A Question About LRA/reload

2014-12-09 Thread lin zuojian
Hi,
I have read ira/lra code for a while, but still fails to understand
their relationship. The main question is why ira do color so early?
lra pass will do the assignment anyway. Sorry if I mess up coloring
and hard register assignment, but I think it's better to get job
done after lra elimiation, inheriation, ...

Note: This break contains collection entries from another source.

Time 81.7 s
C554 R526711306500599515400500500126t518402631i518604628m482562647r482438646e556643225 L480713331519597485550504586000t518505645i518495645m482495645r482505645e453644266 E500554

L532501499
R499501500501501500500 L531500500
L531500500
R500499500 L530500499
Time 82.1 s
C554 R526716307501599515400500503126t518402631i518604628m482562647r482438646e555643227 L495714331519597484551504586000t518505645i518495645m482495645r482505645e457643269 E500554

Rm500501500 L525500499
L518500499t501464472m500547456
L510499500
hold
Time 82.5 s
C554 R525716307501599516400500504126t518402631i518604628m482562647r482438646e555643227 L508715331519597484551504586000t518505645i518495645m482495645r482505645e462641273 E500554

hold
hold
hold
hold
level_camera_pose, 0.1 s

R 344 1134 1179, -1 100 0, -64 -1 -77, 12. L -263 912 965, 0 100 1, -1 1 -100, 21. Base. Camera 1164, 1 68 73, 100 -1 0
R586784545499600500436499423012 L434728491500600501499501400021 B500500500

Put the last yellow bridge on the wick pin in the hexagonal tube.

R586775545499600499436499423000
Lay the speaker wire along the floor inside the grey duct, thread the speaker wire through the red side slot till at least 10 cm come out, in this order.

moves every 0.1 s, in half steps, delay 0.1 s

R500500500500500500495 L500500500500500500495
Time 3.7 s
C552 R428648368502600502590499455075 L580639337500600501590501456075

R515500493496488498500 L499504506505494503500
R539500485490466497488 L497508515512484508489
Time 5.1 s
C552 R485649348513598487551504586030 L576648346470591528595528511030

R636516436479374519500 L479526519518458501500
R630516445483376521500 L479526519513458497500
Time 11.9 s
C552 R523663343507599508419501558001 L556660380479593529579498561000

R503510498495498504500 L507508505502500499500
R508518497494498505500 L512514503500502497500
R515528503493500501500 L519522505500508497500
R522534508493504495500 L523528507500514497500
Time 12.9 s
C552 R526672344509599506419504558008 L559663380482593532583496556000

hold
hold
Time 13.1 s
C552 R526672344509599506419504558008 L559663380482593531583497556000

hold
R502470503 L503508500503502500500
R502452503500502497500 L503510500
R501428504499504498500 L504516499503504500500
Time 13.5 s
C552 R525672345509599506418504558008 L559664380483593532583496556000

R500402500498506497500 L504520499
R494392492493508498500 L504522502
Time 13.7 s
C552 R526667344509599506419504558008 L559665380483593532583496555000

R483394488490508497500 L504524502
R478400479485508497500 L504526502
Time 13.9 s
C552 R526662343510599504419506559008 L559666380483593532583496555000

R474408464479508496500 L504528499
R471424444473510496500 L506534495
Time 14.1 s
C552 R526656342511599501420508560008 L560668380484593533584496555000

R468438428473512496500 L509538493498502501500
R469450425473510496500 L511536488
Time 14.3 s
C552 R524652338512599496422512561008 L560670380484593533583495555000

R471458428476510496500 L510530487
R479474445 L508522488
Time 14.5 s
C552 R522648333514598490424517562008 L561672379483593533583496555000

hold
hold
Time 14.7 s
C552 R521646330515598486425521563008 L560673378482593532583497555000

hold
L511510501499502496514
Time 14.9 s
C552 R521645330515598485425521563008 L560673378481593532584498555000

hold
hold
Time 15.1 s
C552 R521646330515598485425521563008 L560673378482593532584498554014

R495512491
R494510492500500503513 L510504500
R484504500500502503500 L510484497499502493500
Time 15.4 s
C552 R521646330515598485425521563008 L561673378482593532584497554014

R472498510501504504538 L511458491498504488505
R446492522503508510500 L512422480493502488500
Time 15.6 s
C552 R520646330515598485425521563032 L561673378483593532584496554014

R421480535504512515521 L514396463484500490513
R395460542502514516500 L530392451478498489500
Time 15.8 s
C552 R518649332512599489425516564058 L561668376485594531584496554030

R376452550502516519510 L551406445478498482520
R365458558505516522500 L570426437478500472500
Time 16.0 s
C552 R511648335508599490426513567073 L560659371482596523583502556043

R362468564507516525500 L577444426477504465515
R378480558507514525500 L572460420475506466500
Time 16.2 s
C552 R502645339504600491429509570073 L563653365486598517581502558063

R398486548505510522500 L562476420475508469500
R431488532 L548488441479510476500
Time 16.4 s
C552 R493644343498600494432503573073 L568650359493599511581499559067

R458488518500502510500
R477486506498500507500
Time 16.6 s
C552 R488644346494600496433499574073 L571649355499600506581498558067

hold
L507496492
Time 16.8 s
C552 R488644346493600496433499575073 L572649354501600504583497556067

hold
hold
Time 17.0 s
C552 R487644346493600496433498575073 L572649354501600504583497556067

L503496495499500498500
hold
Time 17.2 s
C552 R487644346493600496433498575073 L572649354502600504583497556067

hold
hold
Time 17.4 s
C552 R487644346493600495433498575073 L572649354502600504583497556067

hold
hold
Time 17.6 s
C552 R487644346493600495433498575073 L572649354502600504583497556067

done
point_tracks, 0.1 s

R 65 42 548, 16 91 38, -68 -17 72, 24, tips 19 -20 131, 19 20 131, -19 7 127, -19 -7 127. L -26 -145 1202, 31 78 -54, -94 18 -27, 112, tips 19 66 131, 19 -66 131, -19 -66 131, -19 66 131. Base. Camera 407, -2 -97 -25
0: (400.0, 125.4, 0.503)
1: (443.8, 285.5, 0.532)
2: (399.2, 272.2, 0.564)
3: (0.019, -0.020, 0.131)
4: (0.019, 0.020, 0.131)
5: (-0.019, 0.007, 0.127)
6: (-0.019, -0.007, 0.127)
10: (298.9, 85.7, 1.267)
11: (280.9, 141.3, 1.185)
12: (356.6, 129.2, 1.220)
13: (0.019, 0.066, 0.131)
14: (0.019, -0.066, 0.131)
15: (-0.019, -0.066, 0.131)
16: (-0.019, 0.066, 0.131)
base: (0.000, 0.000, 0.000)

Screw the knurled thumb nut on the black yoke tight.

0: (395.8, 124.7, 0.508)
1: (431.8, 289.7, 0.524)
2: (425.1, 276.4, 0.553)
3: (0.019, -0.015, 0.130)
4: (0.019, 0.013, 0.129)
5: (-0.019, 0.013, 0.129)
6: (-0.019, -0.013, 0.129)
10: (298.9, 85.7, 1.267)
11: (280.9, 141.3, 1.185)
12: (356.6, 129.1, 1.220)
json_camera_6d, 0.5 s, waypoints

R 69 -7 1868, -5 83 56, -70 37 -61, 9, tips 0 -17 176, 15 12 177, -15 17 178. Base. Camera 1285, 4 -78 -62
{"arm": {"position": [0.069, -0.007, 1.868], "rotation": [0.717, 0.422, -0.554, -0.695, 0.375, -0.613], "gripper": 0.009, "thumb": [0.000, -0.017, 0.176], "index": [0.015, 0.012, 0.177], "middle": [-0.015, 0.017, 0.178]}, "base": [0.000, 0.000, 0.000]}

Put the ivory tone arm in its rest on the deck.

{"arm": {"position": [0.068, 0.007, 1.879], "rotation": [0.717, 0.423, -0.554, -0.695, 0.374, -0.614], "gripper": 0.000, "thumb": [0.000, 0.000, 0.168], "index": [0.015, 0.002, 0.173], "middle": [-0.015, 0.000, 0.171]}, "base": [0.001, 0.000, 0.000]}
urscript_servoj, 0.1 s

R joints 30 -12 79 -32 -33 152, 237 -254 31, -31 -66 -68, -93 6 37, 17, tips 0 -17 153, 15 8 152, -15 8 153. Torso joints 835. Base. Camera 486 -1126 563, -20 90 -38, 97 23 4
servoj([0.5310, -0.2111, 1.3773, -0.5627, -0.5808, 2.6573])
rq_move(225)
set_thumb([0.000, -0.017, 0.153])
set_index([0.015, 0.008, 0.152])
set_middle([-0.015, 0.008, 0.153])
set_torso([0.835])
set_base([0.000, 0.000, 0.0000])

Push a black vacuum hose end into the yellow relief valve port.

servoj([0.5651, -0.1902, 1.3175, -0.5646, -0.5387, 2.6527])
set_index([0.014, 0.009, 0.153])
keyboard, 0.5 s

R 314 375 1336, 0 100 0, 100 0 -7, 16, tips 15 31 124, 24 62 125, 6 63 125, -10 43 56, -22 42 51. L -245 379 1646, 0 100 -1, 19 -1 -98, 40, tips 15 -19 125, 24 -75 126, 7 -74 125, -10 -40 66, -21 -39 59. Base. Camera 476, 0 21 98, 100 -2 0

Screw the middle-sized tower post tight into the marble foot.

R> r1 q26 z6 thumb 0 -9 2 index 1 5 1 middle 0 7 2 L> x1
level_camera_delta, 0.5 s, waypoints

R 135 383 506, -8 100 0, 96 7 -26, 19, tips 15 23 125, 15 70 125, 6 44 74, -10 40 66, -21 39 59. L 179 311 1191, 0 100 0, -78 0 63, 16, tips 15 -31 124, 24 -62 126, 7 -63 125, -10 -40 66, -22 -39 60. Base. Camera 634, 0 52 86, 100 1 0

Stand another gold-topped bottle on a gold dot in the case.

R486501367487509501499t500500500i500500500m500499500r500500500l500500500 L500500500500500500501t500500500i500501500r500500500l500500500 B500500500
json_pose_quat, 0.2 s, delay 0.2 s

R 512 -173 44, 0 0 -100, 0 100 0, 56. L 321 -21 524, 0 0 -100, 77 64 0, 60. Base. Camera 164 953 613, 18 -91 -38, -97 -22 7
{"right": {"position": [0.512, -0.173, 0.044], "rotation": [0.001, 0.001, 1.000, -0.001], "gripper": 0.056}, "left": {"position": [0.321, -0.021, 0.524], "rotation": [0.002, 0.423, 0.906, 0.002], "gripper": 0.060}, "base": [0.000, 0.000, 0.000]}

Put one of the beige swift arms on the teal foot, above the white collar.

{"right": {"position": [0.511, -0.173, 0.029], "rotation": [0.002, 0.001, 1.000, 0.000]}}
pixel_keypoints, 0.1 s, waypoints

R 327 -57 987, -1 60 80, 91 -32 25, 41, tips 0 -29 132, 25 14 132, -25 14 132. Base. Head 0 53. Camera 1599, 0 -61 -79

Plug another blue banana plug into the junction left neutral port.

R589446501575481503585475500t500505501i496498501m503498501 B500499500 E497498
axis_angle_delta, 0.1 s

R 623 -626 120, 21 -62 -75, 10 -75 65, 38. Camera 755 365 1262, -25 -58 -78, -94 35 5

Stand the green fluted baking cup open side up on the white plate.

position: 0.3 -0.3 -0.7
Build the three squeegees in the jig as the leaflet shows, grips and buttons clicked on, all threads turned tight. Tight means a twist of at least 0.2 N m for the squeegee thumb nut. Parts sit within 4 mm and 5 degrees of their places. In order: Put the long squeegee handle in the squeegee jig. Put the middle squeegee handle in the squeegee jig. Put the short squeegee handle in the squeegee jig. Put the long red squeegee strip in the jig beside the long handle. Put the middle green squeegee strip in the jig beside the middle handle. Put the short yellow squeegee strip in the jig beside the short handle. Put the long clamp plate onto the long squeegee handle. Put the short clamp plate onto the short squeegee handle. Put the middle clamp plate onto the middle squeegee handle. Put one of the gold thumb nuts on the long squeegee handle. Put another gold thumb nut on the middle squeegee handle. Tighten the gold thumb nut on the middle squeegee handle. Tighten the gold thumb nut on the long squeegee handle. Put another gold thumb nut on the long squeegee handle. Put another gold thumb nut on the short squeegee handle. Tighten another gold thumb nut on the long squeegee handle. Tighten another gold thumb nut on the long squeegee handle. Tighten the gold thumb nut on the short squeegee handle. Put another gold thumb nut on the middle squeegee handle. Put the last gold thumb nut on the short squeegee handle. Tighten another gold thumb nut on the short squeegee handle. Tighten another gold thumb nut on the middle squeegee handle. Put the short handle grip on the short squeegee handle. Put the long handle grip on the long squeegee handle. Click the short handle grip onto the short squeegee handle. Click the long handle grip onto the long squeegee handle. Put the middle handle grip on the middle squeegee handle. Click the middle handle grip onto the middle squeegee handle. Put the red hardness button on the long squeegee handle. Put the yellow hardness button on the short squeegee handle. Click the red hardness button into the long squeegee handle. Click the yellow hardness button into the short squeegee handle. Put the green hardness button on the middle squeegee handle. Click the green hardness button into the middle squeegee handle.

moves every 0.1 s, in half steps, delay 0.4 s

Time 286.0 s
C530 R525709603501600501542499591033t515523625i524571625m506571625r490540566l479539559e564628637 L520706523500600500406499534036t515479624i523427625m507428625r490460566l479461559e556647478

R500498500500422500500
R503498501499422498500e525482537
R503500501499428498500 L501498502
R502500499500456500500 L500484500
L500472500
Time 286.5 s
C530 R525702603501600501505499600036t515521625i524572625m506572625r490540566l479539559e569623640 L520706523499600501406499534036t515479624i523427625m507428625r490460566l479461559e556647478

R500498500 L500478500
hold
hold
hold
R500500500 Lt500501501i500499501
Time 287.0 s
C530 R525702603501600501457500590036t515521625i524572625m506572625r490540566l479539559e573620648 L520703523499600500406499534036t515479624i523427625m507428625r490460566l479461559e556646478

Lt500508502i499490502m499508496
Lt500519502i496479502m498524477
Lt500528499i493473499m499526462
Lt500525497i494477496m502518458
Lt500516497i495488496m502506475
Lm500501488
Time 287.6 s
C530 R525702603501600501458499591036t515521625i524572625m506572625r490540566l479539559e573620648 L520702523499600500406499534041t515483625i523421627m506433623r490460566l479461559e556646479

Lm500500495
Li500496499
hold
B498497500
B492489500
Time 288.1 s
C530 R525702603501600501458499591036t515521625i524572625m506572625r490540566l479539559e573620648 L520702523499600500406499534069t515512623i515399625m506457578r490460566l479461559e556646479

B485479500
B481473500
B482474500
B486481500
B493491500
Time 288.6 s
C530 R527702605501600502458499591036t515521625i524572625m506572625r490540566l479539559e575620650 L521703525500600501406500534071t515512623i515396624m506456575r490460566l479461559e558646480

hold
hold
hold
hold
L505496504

Any professional can help me out? Thanks.
---
Lin Zuojian


Re: A Question About LRA/reload

2014-12-09 Thread lin zuojian
Hi Kugan,
I have read these pdfs. My question is LRA will change the insns, so
why brother do the coloring so early. Changing the insns can
generates new pseudo registers, so they needs to re-assign. Is that
correct?
--
Thanks Kugan

On Tue, Dec 09, 2014 at 09:08:46PM +1100, Kugan wrote:
> On 09/12/14 20:37, lin zuojian wrote:
> > Hi,
> > I have read ira/lra code for a while, but still fails to understand
> > their relationship. The main question is why ira do color so early?
> > lra pass will do the assignment anyway. Sorry if I mess up coloring
> > and hard register assignment, but I think it's better to get job
> > done after lra elimiation, inheriation, ...
> 
> 
> IRA does the register allocation and LRA matches insn constraints.
> Therefore IRA has to do the coloring. LRA, in the process matching
> constraints may change some of these assignment. Please look at the
> following links for more info.
> 
> https://ols.fedoraproject.org/GCC/Reprints-2007/makarov-reprint.pdf
> https://gcc.gnu.org/wiki/cauldron2012?action=AttachFile&do=get&target=Local_Register_Allocator_Project_Detail.pdf
> 
> 
> Thanks,
> Kugan
> 


Re: A Question About LRA/reload

2014-12-09 Thread lin zuojian
Moreover, LRA assignment does not refer to the assignment result of ira
directly.  In find_hard_regno_for, the value of hard_regno comes from
ira_class_hard_regs[rclass][i] with least cost.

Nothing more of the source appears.